O jornal Financial Times diz que a exposição do "inovador e singular" Oiticica, intitulada The Body of Colour ("O Corpo da Cor", em tradução livre) é o "auge extravagante do caso de amor da Tate Modern com a arte da América Latina".

Já o jornal The Times lamenta que a exposição do museu tenha, na visão da crítica de arte Rachel Campbell-Johnston, tolhido a obra do artista.

Esta pode ser uma amostra muito bem organizada, mas "prende e doma a visão do artista", diz a crítica.

"Oiticica queria que a cor fosse como um tipo de criatura selvagem. Mas aqui nós a vemos como um animal de zoológico em uma jaula de arte histórica."

A crítica afirma que os visitantes não podem mais mexer nos Bólidos (caixas coloridas com conchas e outros objetos) porque "são frágeis e preciosos demais"; não podem caminhar pelos labirintos (instalações de Oiticica) "porque podem danificá-los".

© Projeto Hélio Oiticica, Rio de Janeiro
Bólide intitulado 'Homenagem a Mondrian' por Oiticica (Foto: © Projeto Hélio Oiticica, Rio de Janeiro)

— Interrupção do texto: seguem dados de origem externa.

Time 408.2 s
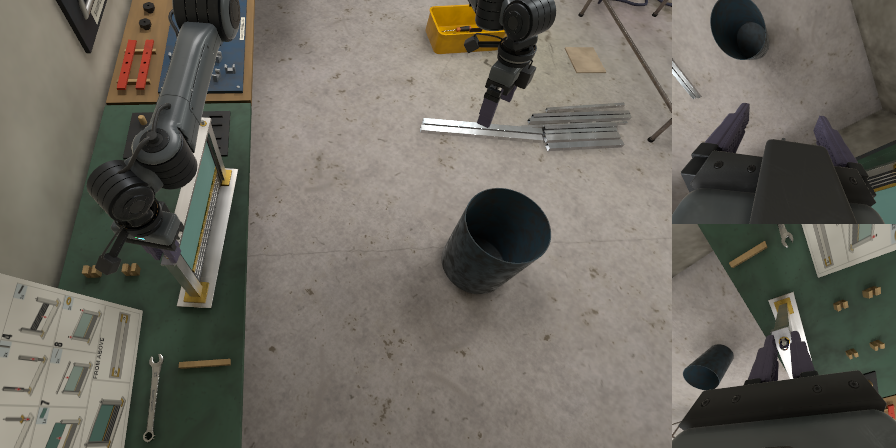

"As capas na parede são como borboletas pregadas em uma caixa", diz a crítica do Times sobre os Parangolés - capas de cores vivas pintadas por Oiticica, morto em 1980.

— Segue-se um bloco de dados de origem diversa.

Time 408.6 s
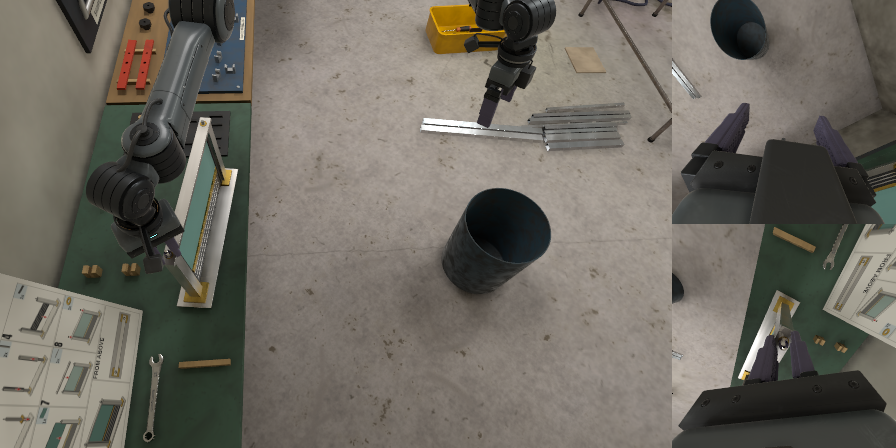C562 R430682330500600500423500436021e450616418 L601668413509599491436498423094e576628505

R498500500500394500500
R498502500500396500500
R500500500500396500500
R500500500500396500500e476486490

"Mesmo que você nunca tenha se ligado nele antes (houve oportunidades esparsas, de uma mostra histórica em Londres na galeria Whitechapel em 1969 à mostra Tropicália no Centro Cultural Barbican no ano passado) você vai definitivamente achar muita de sua estética familiar. Este era um artista que tinha um entendimento completo do Modernismo - e mesmo assim levou seus parâmetros para áreas completamente novas."

A mostra "Hélio Oiticica: The Body of Colour" inclui mais de 150 obras, de 1955 em diante, e fica em cartaz até o dia 23 de setembro.